Latterly, Hollioake has admitted he is not enjoying cricket as he used to, a state of mind perhaps engendered by the death of his younger brother, Ben, last year and Surrey's unsatisfactory Championship defence this year.

The Surrey captain sets out tomorrow on a 2000-mile journey by foot, bike and boat from Edinburgh to Tangiers, via France and Spain, in order to raise money for the Ben Hollioake Memorial Fund, which, over the next five years it is hoped will provide £5m for the children's hospice charity, Chase. At the end of that, Hollioake has to organise his benefit year, before focusing once more on the Surrey leadership, his fitness and next season's Championship campaign.

His legacy as captain will be impressive. Surrey have won the County Championship three times, in 1999, 2000 and 2002; they won the Benson & Hedges Cup in 1997, his first full year as captain, and, after winning the National League Second Division title in 2000, they took the competition's First Division crown this season.
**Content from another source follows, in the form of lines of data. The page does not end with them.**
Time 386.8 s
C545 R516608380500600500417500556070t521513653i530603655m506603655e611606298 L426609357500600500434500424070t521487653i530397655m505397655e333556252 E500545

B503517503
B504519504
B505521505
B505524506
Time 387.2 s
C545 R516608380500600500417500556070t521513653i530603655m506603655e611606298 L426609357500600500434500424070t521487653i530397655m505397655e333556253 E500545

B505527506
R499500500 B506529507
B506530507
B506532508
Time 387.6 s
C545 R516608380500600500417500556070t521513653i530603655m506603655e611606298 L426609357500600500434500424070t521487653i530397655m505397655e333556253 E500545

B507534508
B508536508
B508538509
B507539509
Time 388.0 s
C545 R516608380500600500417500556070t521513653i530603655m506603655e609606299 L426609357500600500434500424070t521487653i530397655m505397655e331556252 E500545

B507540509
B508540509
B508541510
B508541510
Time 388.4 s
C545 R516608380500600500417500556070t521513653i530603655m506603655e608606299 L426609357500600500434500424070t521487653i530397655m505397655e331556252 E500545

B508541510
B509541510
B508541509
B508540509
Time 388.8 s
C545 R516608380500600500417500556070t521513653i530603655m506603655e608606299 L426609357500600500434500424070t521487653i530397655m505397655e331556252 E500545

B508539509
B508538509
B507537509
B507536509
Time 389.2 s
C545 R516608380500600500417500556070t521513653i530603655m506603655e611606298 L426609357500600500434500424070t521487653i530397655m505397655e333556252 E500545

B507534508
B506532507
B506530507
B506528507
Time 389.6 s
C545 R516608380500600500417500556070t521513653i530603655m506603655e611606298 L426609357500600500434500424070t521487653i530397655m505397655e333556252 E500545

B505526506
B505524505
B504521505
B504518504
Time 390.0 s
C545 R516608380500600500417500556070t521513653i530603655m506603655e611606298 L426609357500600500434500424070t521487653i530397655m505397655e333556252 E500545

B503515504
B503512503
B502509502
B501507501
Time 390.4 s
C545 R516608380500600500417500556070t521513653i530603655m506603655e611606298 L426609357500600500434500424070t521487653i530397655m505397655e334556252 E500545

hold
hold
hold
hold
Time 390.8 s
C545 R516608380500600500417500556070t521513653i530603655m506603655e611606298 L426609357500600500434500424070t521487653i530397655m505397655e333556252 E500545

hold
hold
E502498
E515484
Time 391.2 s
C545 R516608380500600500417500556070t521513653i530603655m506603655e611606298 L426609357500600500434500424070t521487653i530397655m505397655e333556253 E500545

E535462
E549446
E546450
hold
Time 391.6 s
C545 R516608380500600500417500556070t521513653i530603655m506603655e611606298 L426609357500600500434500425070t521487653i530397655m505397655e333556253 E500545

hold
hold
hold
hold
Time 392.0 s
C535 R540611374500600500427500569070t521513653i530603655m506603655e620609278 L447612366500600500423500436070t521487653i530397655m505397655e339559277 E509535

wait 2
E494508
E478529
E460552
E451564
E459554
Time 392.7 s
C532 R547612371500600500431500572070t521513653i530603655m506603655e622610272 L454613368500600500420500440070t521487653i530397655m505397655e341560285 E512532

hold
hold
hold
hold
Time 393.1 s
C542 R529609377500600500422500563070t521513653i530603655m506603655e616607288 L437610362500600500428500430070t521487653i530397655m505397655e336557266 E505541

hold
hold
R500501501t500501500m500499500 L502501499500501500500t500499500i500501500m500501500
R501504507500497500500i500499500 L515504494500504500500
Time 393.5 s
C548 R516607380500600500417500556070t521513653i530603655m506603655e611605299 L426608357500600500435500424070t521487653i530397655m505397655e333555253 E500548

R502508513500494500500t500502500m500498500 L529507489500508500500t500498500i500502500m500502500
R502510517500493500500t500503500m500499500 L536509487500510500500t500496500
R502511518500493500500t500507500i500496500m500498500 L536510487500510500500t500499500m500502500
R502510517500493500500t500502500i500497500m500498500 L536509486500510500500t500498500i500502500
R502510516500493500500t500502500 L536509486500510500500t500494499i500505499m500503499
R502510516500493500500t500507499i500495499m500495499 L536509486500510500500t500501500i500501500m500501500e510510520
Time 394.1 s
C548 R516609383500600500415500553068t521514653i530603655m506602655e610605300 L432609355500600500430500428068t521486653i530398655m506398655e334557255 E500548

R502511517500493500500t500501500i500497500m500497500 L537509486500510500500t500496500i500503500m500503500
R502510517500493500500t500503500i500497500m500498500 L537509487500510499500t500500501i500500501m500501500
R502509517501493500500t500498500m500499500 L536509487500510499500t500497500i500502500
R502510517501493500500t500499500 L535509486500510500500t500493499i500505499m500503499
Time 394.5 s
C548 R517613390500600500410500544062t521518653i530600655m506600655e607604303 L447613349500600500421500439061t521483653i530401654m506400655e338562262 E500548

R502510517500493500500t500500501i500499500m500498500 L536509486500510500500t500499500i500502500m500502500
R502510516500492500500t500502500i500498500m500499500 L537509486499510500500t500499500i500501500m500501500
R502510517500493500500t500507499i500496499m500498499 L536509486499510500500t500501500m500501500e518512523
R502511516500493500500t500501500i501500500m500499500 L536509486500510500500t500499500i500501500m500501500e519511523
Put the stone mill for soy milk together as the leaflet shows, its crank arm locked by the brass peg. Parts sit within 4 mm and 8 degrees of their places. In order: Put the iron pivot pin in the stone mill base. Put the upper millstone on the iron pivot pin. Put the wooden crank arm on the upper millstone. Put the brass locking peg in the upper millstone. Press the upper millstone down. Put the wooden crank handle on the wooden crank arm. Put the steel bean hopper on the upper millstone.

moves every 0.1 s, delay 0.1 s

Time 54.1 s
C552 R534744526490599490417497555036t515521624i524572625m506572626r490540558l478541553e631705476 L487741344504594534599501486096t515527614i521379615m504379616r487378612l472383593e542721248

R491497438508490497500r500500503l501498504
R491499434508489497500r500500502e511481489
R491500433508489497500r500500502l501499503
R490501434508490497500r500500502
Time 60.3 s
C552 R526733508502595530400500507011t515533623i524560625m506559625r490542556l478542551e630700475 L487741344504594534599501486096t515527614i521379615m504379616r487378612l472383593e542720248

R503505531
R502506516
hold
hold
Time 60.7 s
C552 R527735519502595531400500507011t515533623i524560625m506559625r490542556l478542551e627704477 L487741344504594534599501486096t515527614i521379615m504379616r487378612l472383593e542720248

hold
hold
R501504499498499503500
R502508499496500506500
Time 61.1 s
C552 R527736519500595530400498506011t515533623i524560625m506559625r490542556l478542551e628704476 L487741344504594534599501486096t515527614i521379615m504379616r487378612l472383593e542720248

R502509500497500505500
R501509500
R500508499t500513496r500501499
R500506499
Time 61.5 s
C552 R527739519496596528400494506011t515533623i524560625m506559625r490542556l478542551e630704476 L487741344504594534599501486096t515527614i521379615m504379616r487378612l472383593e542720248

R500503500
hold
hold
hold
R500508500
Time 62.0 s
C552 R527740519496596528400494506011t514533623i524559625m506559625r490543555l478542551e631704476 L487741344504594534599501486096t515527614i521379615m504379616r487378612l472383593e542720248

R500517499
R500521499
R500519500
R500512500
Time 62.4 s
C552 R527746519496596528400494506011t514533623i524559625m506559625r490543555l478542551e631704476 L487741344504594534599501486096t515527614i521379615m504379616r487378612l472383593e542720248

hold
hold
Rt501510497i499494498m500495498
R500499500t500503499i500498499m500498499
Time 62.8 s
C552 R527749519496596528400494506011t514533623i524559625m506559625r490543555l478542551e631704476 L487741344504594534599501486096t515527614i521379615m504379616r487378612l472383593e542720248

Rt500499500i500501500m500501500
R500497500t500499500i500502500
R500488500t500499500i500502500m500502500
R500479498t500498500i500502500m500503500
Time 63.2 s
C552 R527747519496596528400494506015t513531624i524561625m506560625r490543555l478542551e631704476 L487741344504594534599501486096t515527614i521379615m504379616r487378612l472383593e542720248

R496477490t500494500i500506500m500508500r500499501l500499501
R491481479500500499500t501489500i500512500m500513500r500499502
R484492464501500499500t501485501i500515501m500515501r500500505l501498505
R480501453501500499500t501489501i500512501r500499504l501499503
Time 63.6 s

Hollioake did two seasons as a stand-in captain for Alec Stewart in 1995 and 1996 - on the first occasion he helped pull Surrey from bottom of the table into a more respectable 12th place by the end of that season, and the following year he helped ensure a third place finish - and was appointed to the job full-time by the then coach, David Gilbert.

He led England to victory in the quadrangular one-day tournament in Sharjah in 1997 against West Indies, India and Pakistan and has appeared in 35 one-day internationals for England as well as playing in four Tests - two each against Australia and West Indies.

Hollioake was born in Melbourne but educated from the age of 12 at St George's College, Weybridge. He made his first-class debut against Derbyshire in 1993 and, in the second innings, scored 123 - the first of his 17 first-class hundreds to date.